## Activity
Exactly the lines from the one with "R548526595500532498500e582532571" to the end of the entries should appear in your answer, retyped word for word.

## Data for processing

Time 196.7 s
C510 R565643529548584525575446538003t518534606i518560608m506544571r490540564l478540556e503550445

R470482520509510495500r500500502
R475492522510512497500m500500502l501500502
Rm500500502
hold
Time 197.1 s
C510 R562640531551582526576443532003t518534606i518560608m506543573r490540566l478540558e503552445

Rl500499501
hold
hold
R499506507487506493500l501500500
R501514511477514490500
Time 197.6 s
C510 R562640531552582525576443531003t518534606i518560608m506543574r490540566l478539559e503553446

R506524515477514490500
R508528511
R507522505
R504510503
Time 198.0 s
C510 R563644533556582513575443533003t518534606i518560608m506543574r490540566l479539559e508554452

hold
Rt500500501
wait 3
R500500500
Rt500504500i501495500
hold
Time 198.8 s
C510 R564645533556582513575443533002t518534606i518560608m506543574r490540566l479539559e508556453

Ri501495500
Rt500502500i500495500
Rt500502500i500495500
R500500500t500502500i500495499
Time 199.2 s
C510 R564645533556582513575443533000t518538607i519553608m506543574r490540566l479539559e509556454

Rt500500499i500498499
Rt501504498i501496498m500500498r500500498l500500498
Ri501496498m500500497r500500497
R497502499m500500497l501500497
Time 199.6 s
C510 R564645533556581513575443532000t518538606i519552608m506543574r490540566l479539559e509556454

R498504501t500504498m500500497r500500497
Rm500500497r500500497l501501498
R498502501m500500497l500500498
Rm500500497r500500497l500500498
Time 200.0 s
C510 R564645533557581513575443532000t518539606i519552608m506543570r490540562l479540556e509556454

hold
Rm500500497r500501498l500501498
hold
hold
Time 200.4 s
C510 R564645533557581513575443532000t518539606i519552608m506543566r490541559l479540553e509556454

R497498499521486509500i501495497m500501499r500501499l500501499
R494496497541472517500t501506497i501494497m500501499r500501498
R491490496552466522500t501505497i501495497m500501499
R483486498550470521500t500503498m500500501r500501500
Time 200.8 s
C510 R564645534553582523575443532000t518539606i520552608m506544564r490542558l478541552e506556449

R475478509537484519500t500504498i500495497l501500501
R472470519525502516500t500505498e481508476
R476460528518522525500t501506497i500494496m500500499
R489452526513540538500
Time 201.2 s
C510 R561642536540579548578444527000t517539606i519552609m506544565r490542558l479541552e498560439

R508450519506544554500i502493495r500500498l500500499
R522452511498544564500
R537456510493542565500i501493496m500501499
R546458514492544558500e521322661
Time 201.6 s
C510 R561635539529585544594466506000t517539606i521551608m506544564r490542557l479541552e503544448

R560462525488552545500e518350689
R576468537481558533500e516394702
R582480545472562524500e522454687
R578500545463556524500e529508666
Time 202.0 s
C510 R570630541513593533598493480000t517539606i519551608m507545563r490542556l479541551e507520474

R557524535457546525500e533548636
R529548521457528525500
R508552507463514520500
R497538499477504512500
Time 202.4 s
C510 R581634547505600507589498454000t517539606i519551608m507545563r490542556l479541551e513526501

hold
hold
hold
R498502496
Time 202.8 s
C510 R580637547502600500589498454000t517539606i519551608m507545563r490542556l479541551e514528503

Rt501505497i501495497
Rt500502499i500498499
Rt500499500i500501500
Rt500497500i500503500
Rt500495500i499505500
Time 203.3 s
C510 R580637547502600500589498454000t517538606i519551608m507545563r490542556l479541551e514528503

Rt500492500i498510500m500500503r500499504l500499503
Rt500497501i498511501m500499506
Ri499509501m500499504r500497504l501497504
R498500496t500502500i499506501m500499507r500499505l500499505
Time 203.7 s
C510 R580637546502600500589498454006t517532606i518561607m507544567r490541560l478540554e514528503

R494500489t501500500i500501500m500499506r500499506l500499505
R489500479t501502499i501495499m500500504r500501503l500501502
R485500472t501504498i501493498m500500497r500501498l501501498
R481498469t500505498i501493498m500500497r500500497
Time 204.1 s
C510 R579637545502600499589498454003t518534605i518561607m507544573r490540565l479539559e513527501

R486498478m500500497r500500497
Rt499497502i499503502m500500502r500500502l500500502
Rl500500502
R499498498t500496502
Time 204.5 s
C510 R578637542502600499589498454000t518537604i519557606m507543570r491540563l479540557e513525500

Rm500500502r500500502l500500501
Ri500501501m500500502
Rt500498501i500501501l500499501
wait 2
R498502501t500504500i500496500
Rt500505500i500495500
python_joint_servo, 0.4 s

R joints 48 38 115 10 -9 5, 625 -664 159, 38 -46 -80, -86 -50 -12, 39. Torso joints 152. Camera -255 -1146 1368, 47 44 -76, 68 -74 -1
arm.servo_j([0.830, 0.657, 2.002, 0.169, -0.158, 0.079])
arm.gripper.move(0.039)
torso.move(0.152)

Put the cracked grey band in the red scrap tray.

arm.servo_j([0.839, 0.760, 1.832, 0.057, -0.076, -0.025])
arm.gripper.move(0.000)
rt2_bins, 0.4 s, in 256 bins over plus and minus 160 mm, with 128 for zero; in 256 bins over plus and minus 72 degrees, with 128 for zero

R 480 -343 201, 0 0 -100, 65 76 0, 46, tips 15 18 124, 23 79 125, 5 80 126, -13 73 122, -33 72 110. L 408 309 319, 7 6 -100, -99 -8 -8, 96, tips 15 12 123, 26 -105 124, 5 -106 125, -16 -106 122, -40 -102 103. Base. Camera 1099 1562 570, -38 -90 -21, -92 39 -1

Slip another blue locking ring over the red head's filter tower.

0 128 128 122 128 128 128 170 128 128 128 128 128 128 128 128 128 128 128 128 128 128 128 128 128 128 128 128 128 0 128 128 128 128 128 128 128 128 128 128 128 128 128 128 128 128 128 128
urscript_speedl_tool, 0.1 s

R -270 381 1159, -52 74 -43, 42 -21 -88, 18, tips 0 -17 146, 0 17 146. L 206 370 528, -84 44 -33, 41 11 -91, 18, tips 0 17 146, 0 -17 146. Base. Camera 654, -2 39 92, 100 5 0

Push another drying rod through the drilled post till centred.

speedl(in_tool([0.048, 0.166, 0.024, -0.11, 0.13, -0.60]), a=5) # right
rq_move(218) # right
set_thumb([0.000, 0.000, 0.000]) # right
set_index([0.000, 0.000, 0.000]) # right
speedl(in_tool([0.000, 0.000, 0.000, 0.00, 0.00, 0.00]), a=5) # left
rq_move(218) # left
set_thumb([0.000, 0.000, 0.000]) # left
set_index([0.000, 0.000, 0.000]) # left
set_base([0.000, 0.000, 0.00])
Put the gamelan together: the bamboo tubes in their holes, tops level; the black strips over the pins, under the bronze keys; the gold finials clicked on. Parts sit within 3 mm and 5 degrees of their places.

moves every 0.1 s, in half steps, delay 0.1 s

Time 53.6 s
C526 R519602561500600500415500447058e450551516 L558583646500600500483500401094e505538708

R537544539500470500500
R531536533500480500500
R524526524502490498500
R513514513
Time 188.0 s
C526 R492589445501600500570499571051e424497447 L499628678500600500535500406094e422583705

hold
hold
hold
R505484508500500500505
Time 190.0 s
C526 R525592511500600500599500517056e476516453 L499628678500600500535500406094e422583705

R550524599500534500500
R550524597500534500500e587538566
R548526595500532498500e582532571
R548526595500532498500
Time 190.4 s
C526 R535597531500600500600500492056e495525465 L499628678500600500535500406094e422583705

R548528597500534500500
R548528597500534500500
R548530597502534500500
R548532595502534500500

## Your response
R548526595500532498500e582532571
R548526595500532498500
Time 190.4 s
C526 R535597531500600500600500492056e495525465 L499628678500600500535500406094e422583705

R548528597500534500500
R548528597500534500500
R548530597502534500500
R548532595502534500500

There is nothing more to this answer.